For many of us, bedtime might be our first opportunity of the day to be alone with our thoughts, she says. “It’s connected to waking in the night because, if we haven’t had any processing time during the day, it’s the first time we stop and just be.” Managing stress and anxiety during waking hours and learning how to relax body and mind are key to a good night’s sleep – but ironically, fixating on getting your full eight hours can make it harder to achieve. “You get this awful self-fulfilling prophecy that’s quite hard to break,” says Fischer.
A mindset change may be what’s needed. “People might have this belief that they are a ‘bad sleeper’ and there is nothing that they can do about it.
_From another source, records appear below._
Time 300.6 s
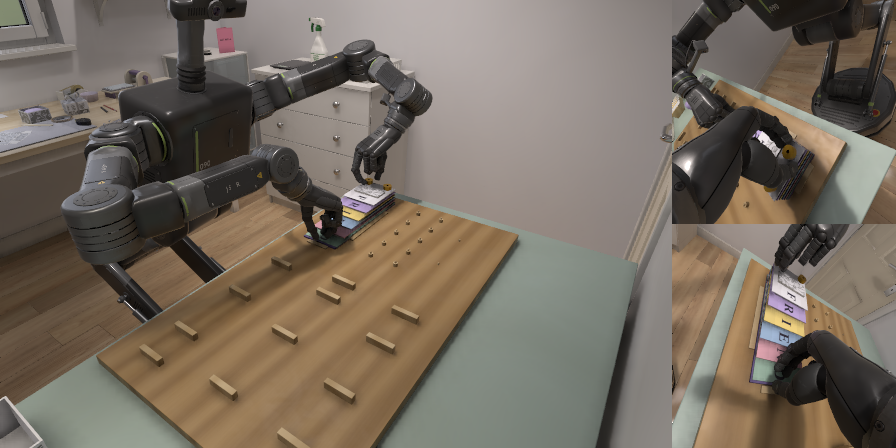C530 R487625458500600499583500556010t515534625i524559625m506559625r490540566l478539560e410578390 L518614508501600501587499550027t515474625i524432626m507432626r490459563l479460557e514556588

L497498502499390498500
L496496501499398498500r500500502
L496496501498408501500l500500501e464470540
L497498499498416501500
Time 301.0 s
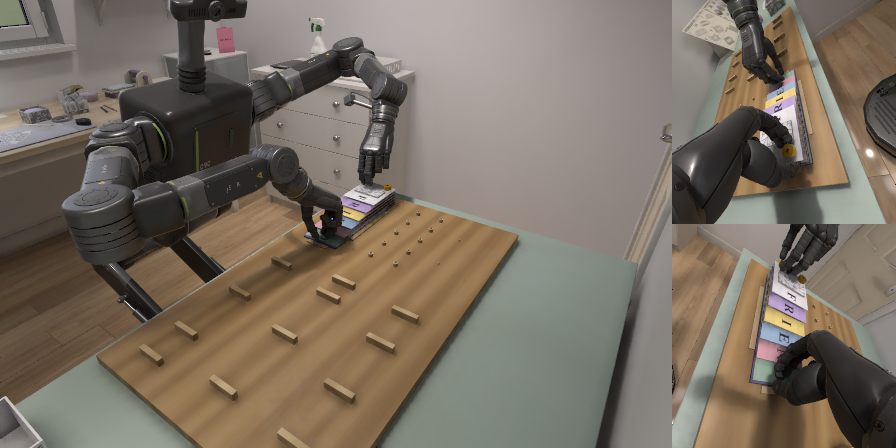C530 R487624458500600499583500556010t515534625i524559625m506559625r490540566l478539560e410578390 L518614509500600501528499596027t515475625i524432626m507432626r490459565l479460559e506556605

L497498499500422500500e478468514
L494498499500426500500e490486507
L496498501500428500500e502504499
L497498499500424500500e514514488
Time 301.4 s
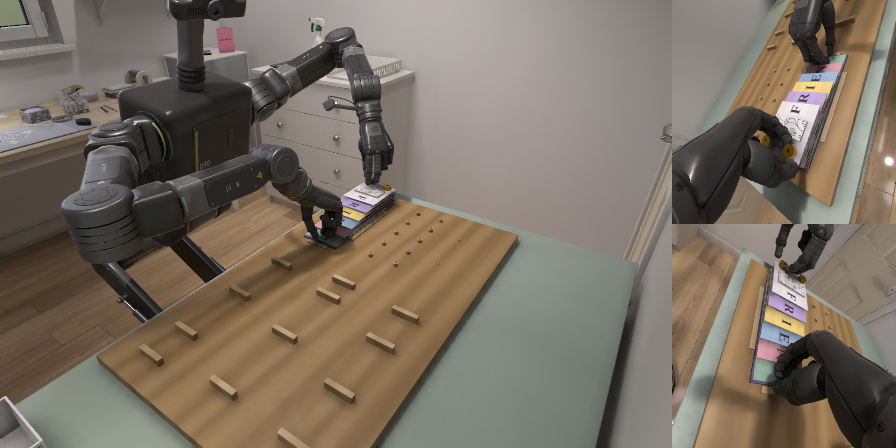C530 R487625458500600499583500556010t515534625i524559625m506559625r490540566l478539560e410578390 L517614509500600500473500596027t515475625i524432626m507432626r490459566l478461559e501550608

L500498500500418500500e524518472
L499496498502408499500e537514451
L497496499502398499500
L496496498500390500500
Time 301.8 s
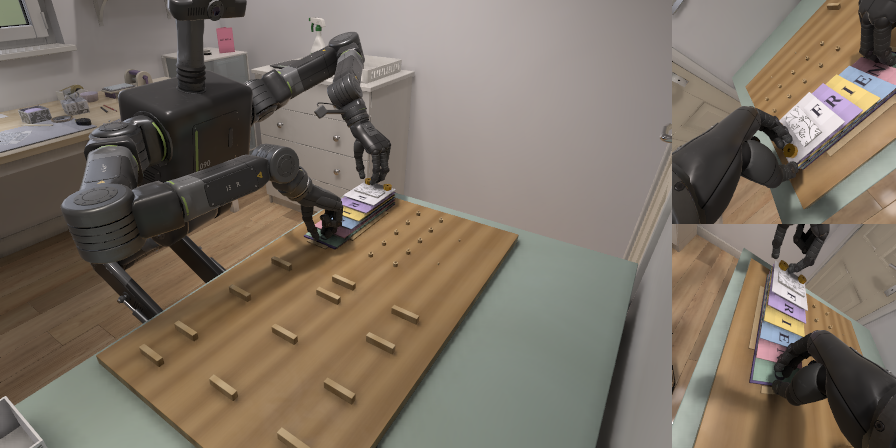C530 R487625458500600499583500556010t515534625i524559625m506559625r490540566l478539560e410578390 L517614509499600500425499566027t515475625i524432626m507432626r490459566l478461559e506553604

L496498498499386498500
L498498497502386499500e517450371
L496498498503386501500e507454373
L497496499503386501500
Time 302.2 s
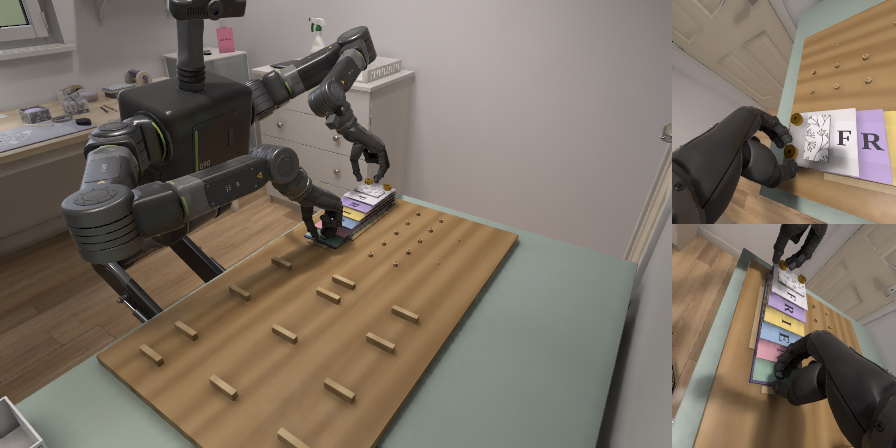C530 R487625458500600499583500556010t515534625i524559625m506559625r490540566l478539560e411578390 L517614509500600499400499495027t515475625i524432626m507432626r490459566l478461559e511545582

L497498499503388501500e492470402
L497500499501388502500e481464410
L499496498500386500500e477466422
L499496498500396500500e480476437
Sometimes it’s about changing people’s perceptions of what good sleep looks like.” Taylor says she “really cannot bear” fitness trackers, which monitor sleep, for focusing people’s minds on often inaccurate data. It is wrong to assume that you must sleep through the night, every night, she says. “We all have blips in our sleep – it’s never going to be that you sleep brilliantly all the time.”
But accepting that – even as you lie awake, hours before dawn – might be the first step towards it.